Thames Water hires advisers over £190m loan as MPs call for govt administration
Lenders to troubled UK utility Thames Water's parent company have reportedly engaged accountancy firm EY as advisers weeks before a £190m debt falls due and MPs called for the company to be placed into special administration.
Concerns are mounting within government about the company's survival, while the opposition Liberal Democrat Party demanded the company, which has piled up debts of £14bn, be placed into special administration.
Millions of Thames Water customers on Friday received their annual bill with eye-watering price rises of around 13% - more than three times the rate of inflation.
Sarah Olney, the Lib Dems’ Treasury spokesperson, was set to call in a parliamentary debate the largest privatised English water company to be wound up under legislation that has recently been updated by ministers.
Thames Water wants a £2.5bn shareholder bailout to the end of the decade to stay solvent, but it has also held out the begging bowl to industry regulator Ofwat, demanding it be allowed to hit customers with a 40% price rise, pay its mostly-foreign owners higher dividends and be let off the hook for polluting rivers and streams by receiving lower fines.

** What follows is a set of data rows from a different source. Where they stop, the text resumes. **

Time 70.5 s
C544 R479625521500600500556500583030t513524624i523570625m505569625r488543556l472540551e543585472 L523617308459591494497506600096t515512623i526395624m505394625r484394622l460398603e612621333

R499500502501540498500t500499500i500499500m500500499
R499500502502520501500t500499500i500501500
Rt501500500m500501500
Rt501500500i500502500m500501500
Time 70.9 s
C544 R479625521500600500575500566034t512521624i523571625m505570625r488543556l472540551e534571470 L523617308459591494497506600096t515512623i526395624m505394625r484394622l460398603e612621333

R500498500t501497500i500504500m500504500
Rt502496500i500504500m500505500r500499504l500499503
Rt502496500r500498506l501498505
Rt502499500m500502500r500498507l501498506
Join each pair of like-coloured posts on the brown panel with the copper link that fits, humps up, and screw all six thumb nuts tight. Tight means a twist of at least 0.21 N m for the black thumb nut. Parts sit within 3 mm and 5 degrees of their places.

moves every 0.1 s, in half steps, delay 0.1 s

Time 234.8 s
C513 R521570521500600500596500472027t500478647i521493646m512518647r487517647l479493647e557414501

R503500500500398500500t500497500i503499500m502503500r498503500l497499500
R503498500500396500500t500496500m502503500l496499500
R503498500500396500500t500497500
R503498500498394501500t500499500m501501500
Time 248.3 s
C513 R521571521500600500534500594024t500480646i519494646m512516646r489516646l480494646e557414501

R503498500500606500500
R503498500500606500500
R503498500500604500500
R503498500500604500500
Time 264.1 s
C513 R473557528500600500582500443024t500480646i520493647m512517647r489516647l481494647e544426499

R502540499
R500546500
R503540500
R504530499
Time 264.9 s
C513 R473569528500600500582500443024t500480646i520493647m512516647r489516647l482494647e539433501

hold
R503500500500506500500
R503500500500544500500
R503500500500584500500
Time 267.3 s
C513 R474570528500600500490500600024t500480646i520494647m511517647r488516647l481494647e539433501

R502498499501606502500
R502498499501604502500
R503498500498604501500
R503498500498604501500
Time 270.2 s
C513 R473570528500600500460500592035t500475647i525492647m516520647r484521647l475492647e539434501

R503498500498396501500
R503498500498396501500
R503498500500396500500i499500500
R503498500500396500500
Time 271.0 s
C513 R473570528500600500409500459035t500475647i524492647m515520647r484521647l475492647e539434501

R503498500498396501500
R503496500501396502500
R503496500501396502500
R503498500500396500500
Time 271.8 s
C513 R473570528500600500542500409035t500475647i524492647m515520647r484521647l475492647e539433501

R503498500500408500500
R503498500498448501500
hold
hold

Parent company Kemble Water has also received a £500m loan from shareholders.
“Thames Water is no longer a functioning company and the government has a choice: either bail them out with taxpayer money or put the company under new ownership to steady the ship," Olney said.
A £190m facility is due to be repaid or extended by the end of April, with the utility's bosses telling MPs in December that it was "not currently" able to repay the funding.
Thames Water serves 15 million customers across London and the southeast of England, and has come under intense pressure in recent years because of its poor record on leaks, sewage contamination, executive pay and shareholder dividends.
The appointment of EY was first reported by Sky News, without citing sources.